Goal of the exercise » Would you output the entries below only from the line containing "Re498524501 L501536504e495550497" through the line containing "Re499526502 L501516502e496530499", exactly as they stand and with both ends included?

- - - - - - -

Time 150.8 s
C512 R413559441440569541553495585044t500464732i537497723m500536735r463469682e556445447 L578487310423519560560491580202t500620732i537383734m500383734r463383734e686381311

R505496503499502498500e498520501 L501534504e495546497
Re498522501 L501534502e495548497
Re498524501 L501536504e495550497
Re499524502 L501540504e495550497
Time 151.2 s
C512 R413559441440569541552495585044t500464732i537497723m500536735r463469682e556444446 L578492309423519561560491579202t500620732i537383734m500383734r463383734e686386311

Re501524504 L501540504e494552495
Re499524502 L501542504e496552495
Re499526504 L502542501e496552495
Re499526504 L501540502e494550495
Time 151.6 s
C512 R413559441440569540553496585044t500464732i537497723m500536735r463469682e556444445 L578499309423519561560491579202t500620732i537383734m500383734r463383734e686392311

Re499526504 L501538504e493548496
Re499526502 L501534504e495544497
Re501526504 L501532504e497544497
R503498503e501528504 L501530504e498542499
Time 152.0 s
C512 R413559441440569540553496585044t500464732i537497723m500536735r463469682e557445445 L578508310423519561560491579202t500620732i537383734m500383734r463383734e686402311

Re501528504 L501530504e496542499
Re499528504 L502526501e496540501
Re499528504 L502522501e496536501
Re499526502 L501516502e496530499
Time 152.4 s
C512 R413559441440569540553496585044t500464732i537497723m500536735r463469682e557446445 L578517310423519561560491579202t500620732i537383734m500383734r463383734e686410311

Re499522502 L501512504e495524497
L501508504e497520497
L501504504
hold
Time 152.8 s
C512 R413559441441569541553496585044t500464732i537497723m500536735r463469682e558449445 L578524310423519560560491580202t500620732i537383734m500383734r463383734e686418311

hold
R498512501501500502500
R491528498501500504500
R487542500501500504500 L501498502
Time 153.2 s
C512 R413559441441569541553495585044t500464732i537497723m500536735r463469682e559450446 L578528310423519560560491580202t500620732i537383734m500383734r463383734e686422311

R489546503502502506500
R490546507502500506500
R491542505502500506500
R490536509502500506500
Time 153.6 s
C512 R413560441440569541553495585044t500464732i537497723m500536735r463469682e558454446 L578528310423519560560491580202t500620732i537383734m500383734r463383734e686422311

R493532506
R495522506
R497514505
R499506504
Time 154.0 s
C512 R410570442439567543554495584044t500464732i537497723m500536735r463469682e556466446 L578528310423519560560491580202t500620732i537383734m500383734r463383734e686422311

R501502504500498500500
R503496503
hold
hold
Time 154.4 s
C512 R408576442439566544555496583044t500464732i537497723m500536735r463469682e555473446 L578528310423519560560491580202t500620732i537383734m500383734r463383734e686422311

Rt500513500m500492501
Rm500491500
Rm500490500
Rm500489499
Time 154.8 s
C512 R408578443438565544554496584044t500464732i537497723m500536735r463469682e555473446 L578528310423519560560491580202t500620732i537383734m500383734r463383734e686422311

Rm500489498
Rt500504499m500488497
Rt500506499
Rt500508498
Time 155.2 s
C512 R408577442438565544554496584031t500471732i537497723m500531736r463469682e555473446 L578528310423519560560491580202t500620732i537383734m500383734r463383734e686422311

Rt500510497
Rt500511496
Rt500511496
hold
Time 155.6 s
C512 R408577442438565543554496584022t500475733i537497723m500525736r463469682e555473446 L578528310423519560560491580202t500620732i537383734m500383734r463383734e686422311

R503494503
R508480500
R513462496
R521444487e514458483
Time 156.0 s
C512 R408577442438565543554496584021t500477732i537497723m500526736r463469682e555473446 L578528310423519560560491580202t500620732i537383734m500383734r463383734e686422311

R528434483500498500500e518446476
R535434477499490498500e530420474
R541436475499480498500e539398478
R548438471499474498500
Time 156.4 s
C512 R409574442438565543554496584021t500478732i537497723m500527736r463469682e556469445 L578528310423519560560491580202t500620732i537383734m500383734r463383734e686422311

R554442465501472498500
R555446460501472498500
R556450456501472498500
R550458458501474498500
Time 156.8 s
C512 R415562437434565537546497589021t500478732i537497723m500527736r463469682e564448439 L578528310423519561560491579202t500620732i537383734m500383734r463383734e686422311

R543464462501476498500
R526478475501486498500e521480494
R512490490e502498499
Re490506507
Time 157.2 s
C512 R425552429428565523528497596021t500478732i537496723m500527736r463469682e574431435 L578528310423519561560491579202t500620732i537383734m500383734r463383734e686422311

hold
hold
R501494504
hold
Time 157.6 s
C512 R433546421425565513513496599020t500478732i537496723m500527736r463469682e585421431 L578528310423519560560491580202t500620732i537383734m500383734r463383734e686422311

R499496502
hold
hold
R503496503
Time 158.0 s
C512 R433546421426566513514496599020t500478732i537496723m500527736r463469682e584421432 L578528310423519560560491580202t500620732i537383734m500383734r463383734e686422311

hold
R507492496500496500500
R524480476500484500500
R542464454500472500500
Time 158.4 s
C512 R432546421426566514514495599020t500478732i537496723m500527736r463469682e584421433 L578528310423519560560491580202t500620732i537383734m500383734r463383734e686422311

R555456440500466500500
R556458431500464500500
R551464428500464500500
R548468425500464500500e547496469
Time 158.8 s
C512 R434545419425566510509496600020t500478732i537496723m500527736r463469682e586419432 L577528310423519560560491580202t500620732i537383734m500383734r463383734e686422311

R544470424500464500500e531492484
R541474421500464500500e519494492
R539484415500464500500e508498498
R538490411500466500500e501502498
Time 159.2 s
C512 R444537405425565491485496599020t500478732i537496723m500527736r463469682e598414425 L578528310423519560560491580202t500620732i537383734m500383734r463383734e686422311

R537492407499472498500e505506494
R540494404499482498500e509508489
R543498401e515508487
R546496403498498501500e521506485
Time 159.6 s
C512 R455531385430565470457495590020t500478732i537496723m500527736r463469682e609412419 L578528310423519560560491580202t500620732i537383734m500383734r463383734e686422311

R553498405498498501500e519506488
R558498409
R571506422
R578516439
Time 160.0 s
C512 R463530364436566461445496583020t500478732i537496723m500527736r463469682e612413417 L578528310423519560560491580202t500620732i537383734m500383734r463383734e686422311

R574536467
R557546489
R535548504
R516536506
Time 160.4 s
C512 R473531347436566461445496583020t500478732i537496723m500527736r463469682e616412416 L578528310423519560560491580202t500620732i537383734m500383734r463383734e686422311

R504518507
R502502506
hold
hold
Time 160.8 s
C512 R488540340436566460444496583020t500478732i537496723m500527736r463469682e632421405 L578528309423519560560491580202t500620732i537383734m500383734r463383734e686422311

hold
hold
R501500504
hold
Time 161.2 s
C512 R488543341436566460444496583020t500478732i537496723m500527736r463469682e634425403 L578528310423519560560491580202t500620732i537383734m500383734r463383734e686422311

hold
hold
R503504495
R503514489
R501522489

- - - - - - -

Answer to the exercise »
Re498524501 L501536504e495550497
Re499524502 L501540504e495550497
Time 151.2 s
C512 R413559441440569541552495585044t500464732i537497723m500536735r463469682e556444446 L578492309423519561560491579202t500620732i537383734m500383734r463383734e686386311

Re501524504 L501540504e494552495
Re499524502 L501542504e496552495
Re499526504 L502542501e496552495
Re499526504 L501540502e494550495
Time 151.6 s
C512 R413559441440569540553496585044t500464732i537497723m500536735r463469682e556444445 L578499309423519561560491579202t500620732i537383734m500383734r463383734e686392311

Re499526504 L501538504e493548496
Re499526502 L501534504e495544497
Re501526504 L501532504e497544497
R503498503e501528504 L501530504e498542499
Time 152.0 s
C512 R413559441440569540553496585044t500464732i537497723m500536735r463469682e557445445 L578508310423519561560491579202t500620732i537383734m500383734r463383734e686402311

Re501528504 L501530504e496542499
Re499528504 L502526501e496540501
Re499528504 L502522501e496536501
Re499526502 L501516502e496530499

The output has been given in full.